Read The Strength of the Pack Page 15


  An hour after arriving, they managed to get through dinner. When Eva needed to use the bathroom, Nate went with her, standing outside as if awaiting his turn. He studied more pictures hanging on the wall, one of them older, at least by a generation. Four kids, three girls and a boy, and their parents.

  One of the girls was as fair-haired as the little girl in the newer portraits and bore a striking resemblance to her.

  When Eva emerged from the bathroom, he pointed without speaking.

  “That’s Michelle,” she said, “and Mom.” She pointed to an older, dark-haired girl, then to others. “Aunt Kelly and Uncle Mike, who are out there.”

  He caught her hand and squeezed. “Okay.

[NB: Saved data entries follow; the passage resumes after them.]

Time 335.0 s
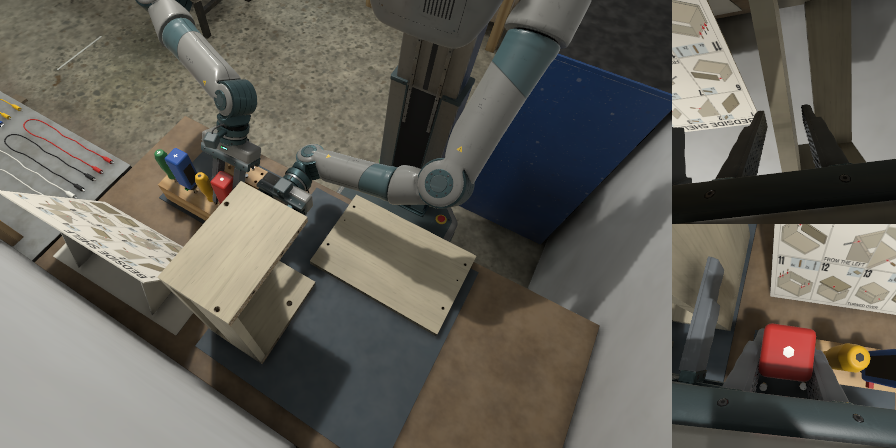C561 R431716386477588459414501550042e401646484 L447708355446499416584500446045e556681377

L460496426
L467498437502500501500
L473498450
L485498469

Wait here for me.”

  “Yes, Sir.”

  That she didn’t even try to argue told him a lot.

  He quickly used the bathroom and was washing his hands when he heard a man’s voice just outside.

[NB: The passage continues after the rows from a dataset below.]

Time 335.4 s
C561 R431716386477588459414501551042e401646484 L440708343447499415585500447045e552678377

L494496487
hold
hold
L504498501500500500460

  With the hair bristling on the back of his neck, he didn’t even bother drying his hands as he opened the door and found Eva’s father standing there, with Eva backed against the wall.

  Nate put on a smile and stepped between them, staring down at the man. “Abe, old chap,” he softly said, letting his full accent come through, “I suggest you take a step back. One would think you’re trying to intimidate your daughter.”

  Abraham Banks didn’t take a step back, though. He glared up at Nate. “You sure you’re not one of those faggots, too?”

  Nate didn’t even blink. “I would strongly suggest that you don’t talk about Laurel’s father and step-father like that,” he said. “I consider them close personal friends.”

  “Huh. Imagine that. She managed to pick herself two queers for guys. Can’t do anything right. Had a chance to get full custody of that little girl and she blew it.”

  Nate’s fingers itched to close around the man’s throat but he resisted. “Wow. You are a pillock, aren’t you? Leo and Eva warned me about you but I honestly thought perhaps they were exaggerating. No one in this day and age could be so utterly lacking in social graces as that. Sad to see I was wrong.”

  Nate stepped forward, forcing the man back against the opposite hallway wall. “Eva, love, go say good-bye to your mum and sisters, now. We must be off.”

  Eva bolted. When Abraham made like he was going to go after her and put a hand up to push Nate back, Nate grabbed his hand and twisted, hitting the pressure points in Abraham’s hand as well as reaching up and hitting one in his upper arm.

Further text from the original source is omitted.